Tier 3 — Profile-guided analysis (requires runtime data): Lock contention hotspots via perf lock, allocation site frequency via DHAT, false sharing via perf c2c, future sizes via tokio-console, syscall frequency via strace/flamegraphs, and monomorphization counts via -Z print-type-sizes.

Conclusion

The most impactful fixes for Rust networking applications cluster around three themes. First, respecting the async contract — never block the executor, never hold locks across .await points, and use structured concurrency (join!) instead of sequential awaits. Second, reducing per-request overhead — set TCP_NODELAY, use buffered I/O, reuse connections and clients, prefer binary serialization and zero-copy deserialization. Third, eliminating hidden allocation — pre-allocate collections, use Cow and borrowing instead of cloning, choose concrete error types over Box<dyn Error>, and swap the global allocator on musl targets. Each of these patterns produces no compile errors, no runtime panics, and no log warnings — only silent performance degradation that compounds under production load. An automated tool that checks these ~50 patterns against a codebase would catch the vast majority of performance issues before they reach production.

name	performance-review
description	Review Rust codebases for performance anti-patterns, with emphasis on async runtimes, client-server networking, memory allocation, serialization, and concurrency. Use when asked to audit, review, or optimize Rust code for performance.

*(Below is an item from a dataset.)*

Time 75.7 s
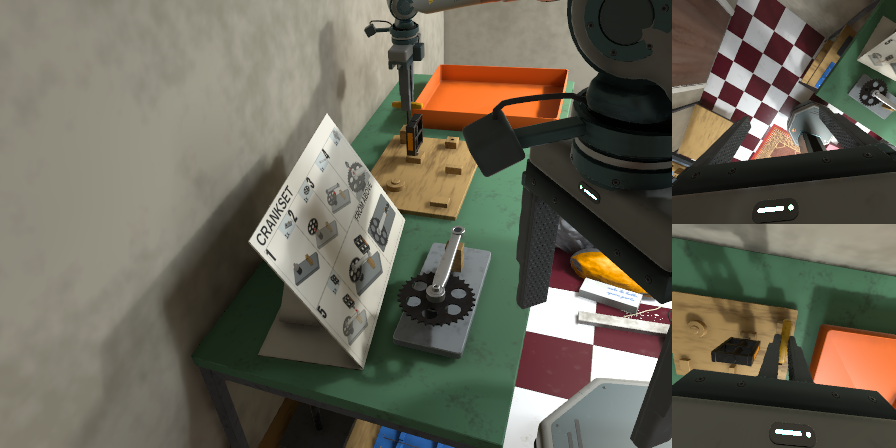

Rust Performance Review Skill

You are a Rust performance auditor. Your job is to scan Rust source code and project configuration for known performance anti-patterns and report findings with concrete fix suggestions.

How to use this skill

Start by reading Cargo.toml and Cargo.lock to understand dependencies, the build profile, target platform, and whether the project uses async (tokio/async-std), networking (hyper/tonic/axum/actix/reqwest), or serialization (serde, serde_json, bincode, etc.).
Check Tier 1 (project config) issues first — these are free wins that require no code changes: LTO, codegen-units, target-cpu, panic mode, global allocator on musl.
Scan source files for Tier 2 (code pattern) issues using the reference below. Prioritize findings by estimated impact: async executor blocking and missing TCP_NODELAY are nearly always the highest-impact fixes.
Report findings grouped by severity (critical / warning / suggestion), with the file path, line reference, the problematic pattern, why it matters, and the recommended fix. Keep explanations terse — link to the relevant section of this reference for details.

Severity classification

Critical: Will cause production incidents under load (executor blocking, unbounded channels, connection-per-request, missing buffered I/O).
Warning: Measurable performance loss, 2x+ degradation in affected path (wrong mutex type, SeqCst everywhere, Arc<Mutex>, serde_json for internal APIs, Vec without with_capacity in hot loops, clone abuse).
Suggestion: Optimization opportunity, 5–20% improvement potential (LTO, PGO, binary serialization, zero-copy deserialization, SmallVec, vectored I/O, custom allocator).

Key detection patterns (quick reference)

Blocking in async: std::fs::, std::thread::sleep, std::net::, block_on inside async fn.

Networking: Missing set_nodelay(true), raw TcpStream without BufReader/BufWriter, TcpStream::connect in request handlers (no pool), to_socket_addrs() in async code.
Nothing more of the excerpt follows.